By Renju Jose
SYDNEY (Reuters) – An Australian inquiry into an automated welfare debt recovery programme said on Friday former Prime Minister Scott Morrison, in an earlier ministerial role, had misled the cabinet about the scheme.
The report also recommended unnamed individuals be referred for civil and criminal prosecution over the “robodebt” programme designed to ensure welfare recipients were not under-reporting their income and over-receiving government payments.
Computer algorithms for the scheme, in place from July 2015 to November 2019, wrongly calculated that hundreds of thousands of Australians owed money and with little to no human oversight it recovered A$1.76 billion ($1.17 billion).
“The robodebt scheme was a gross betrayal and a human tragedy … it was wrong, it was illegal,” Prime Minister Anthony Albanese said during a media briefing, after the release of the nearly 1,000-page report from a Royal Commission, the most powerful type of government inquiry.

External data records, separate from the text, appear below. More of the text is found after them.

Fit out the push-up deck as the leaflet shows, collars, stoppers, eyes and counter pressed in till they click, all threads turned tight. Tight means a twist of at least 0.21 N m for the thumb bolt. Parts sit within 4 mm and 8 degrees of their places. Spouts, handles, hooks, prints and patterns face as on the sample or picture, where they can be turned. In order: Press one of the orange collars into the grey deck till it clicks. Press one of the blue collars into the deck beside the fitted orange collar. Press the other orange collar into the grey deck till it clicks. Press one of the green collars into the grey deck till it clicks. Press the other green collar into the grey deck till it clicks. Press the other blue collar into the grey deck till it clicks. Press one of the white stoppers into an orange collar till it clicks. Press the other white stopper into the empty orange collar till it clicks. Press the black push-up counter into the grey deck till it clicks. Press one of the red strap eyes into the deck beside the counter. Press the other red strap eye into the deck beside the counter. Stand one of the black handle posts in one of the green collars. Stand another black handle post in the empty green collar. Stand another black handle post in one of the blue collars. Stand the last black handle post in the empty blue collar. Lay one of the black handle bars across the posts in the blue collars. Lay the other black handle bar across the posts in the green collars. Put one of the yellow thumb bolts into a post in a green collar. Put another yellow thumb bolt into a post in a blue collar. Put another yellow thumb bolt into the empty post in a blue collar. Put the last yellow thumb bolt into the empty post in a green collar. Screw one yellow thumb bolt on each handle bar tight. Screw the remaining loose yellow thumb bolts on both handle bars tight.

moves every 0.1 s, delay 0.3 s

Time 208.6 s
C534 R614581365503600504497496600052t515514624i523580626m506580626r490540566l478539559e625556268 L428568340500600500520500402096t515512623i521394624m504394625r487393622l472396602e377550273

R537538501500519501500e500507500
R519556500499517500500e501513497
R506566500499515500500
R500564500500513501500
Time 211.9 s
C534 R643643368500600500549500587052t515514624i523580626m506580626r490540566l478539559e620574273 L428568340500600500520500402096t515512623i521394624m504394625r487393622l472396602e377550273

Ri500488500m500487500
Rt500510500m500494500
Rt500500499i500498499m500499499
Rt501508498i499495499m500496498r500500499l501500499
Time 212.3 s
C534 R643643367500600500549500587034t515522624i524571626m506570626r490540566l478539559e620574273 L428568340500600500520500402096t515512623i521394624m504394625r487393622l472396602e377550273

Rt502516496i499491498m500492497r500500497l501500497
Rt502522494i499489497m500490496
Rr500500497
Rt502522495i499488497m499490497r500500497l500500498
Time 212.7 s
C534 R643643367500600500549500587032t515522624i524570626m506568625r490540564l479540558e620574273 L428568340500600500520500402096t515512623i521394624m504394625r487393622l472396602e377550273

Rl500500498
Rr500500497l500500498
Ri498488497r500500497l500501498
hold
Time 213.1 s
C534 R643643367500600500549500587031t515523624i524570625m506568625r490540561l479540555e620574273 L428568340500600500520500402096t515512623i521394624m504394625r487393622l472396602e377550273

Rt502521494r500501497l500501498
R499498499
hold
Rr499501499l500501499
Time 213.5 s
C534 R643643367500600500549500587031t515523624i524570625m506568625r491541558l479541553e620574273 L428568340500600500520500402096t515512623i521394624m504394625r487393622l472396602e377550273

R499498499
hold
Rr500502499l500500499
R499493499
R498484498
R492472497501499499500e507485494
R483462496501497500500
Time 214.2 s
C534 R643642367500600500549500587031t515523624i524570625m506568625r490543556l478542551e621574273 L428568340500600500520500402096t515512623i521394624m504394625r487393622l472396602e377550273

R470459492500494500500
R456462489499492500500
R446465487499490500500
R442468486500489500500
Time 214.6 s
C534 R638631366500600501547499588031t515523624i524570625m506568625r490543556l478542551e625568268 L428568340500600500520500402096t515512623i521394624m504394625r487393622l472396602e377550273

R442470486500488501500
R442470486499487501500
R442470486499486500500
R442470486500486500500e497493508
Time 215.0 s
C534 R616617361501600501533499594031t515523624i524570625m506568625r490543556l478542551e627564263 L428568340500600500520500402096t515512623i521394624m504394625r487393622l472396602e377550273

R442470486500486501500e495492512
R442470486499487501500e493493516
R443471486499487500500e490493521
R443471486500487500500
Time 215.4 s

The report said Morrison, who in 2015 monitored the rollout of the programme as the federal social services minister, took the proposal to the cabinet without necessary information.
“He failed to meet his ministerial responsibility to ensure that cabinet was properly informed about what the proposal actually entailed and to ensure that it was lawful,” it said.
The commission also rejected some evidence by Morrison, calling it “untrue.”
Morrison, who was prime minister from August 2018 to May 2022 and remains a member of parliament, did not immediately respond to a request seeking comment.
In 2020, he apologised in parliament for distress caused by the robodebt scheme but did not admit any legal liability.
A federal court in 2021 approved a A$1.8 billion settlement after Morrison’s government agreed to settle a class action brought by the victims.
The report did not name the individuals it recommended for prosecution, but the commission said relevant parts of the report had been submitted to several federal agencies, including the Australian Federal Police.